In the case of detection of more than one pathogen, rhino/enteroviruses (74% of co-infection cases) were involved in most combinations, followed by adenovirus (30%) and parainfluenza viruses (24%). Furthermore, the combinations of rhino/enterovirus and RSV were the most often observed among all possible combinations (22% of co-infection cases), while the combination of adeno and rhino/enterovirus was in second place (15.2% of co-infection cases).

3.1.3. Pathogen Incidence and Seasonality

Regarding the seasonal distribution of each pathogen, the monthly detection percentage of the five pathogens with the highest incidence (adenovirus, rhino/enteroviruses, SARS-CoV, and influenza A virus) is shown in Figure 2.

3.1.4. Pathogen Incidence by Age

Among the detectable pathogens, mycoplasma was the germ with the highest mean patient age (9.3 years ± 3.9), while the lowest was observed for RSV (2 years ± 2.9). Figure 3 shows the mean age at detection for every respiratory pathogen.
Regarding further grouping into age groups (0–6, 6–12, >12 years), most inpatient cases affected children up to 6 years of age, especially during their first year of life. In the age group of 0–6-year-olds, rhino/enteroviruses (34.6% of positive cases) were the pathogens with the highest incidence, followed by RSV (18.8%). RSV was the virus accounting for most cases in infants <1 year of age (30.3% of positive cases), but rhino/enteroviruses (42%) are the predominant pathogens in the neonatal period (children up to 28 days of life).

3.2. Statistical Associations Between Parameters

3.2.1. Association Between Length of Stay and Pathogen Detection

SARS-CoV-2 appeared to be the pathogen with the longest length of stay (5.60 ± 9.04 inpatient days), followed by RSV and B. pertussis, while the shortest stay was observed for influenza virus B (3.71 ± 1.88 days).
Table 2 shows the mean length of hospital stay for all detectable pathogens.
Regarding simultaneous detection of more than one pathogen, Table 3 summarizes the incidence rate and the mean length of stay of each pathogen combination with the 95% confidence interval.
From 2021 to 2023, the relationship between the detection of one or more pathogens and the length of stay of inpatients was controlled. More specifically, regression for categorical data (CATREG) showed that the combinations of rhino/entero- with adenoviruses, rhino/enterovirus with RSV and a triple-detection of parainfluenza virus, and rhino/enterovirus and RSV were not associated with statically significant longer inpatient stays than the detection of each virus alone (p > 0.05).
Contrarily, co-infection with influenza A virus and RSV resulted in significantly longer hospitalization than the detection of influenza A (p 0.01), but not longer than RSV.

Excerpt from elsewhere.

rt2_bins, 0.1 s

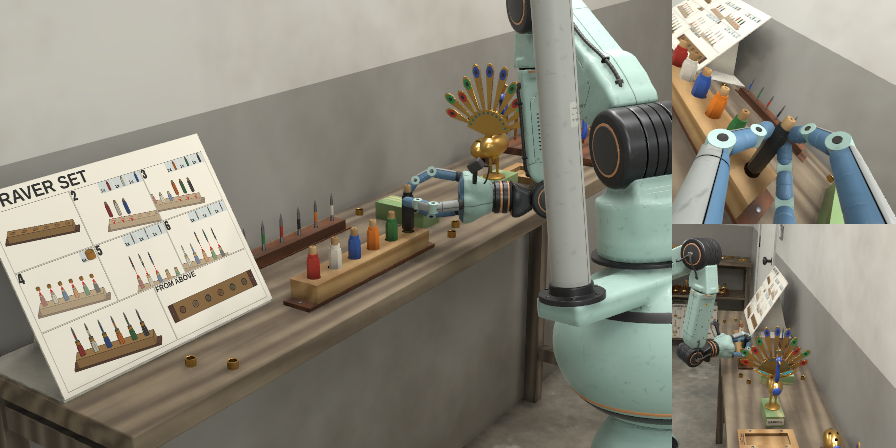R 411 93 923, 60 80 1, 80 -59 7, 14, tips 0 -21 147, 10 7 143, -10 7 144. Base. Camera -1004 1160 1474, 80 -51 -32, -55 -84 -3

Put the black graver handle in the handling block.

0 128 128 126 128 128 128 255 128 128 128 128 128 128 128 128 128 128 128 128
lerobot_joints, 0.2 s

3.2.2. Association of Oxygen Demand with Pathogen Detection

Among the 808 collected patient cases, oxygen requirements were analyzed (194 with and 614 without O2 supply). It appeared that patients with pathogen detection in their respiratory samples developed the need for oxygen supply more frequently than those without (p < 0.001, Cramer’s V 0.227). Regarding the cases with detection of more than one pathogen in the same swab, Table 4 shows the oxygen demand in each pathogen combination detected.
In addition, we controlled the difference in oxygen demand between patients with co-infection and mono-infection with one of the viruses involved. The chi-square test showed that the combination of influenza A and RSV was more often associated with oxygen demand than the detection of influenza A (p < 0.01), but not when compared to the single detection of RSV (p 0.44). Moreover, the simultaneous detection of RS and rhino/enteroviruses required oxygen administration statistically significant more often compared to mono-infection with a rhino/enterovirus (p 0.03), but not more often than RSV infection.
On the other hand, co-infection with adeno-/rhinoviruses, seasonal corona-/rhinoviruses, parainfluenza-/rhinoviruses, or parainfluenza-/adenoviruses had no significant difference (p > 0.05) in oxygen demand compared with the detection of only one of these viruses.

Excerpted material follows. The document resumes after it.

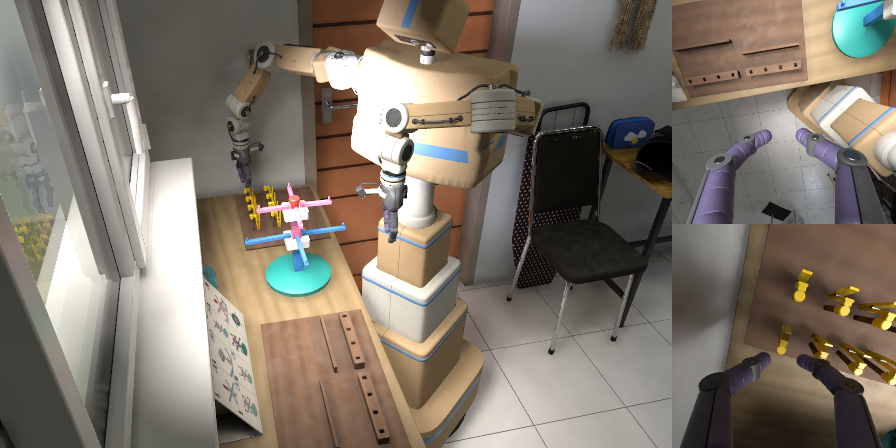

3.2.3. Association of Oxygen Demand with Duration of Inpatient Stay

After the regression analysis for categorical data between the two groups, it was shown that patients with O2 requirement remained longer in the hospital compared to patients without oxygen supply (p < 0.001, power 100%).

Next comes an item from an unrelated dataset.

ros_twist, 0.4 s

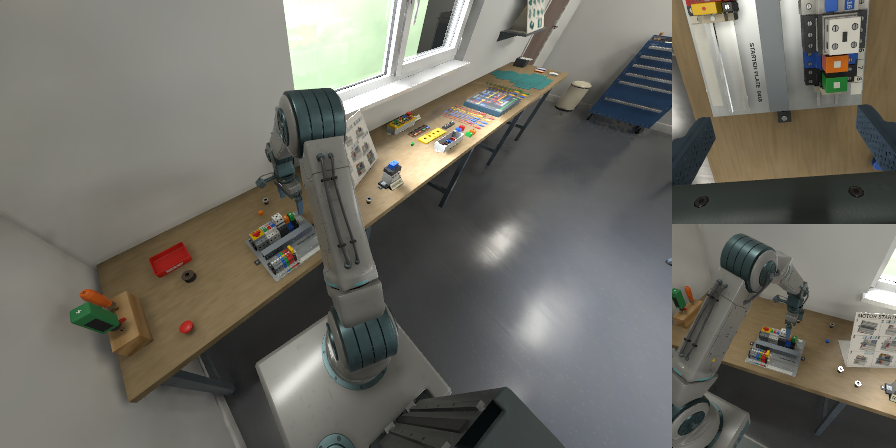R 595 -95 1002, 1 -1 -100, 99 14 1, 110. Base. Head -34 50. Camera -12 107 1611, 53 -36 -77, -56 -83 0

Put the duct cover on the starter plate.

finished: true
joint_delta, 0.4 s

3.2.4. Association of CRP Values with Pathogen Detection

A regression analysis of the mean of the maximum measured CRP (in mg/L) during the hospital stay showed that children with positive smears (detection of at least one pathogen) did not have statistically significantly (p 0.09) higher CRP levels compared to children with a negative PCR result.
For a report on the detection of multiple pathogens, Table 5 summarizes the mean CRP value of each pathogen combination detected via nasopharyngeal swab.
According to the regression analysis for the categoric data, the simultaneous detection of parainfluenza viruses with RSV brought a higher mean of CRP values (p 0.026 < 0.05) in comparison with a mono-infection with a parainfluenza virus. Apart from this combination, there was no statistically significant difference in mean CRP values between every co-infection and a monoinfection with each of the combination’s viruses/bacteria (p > 0.05).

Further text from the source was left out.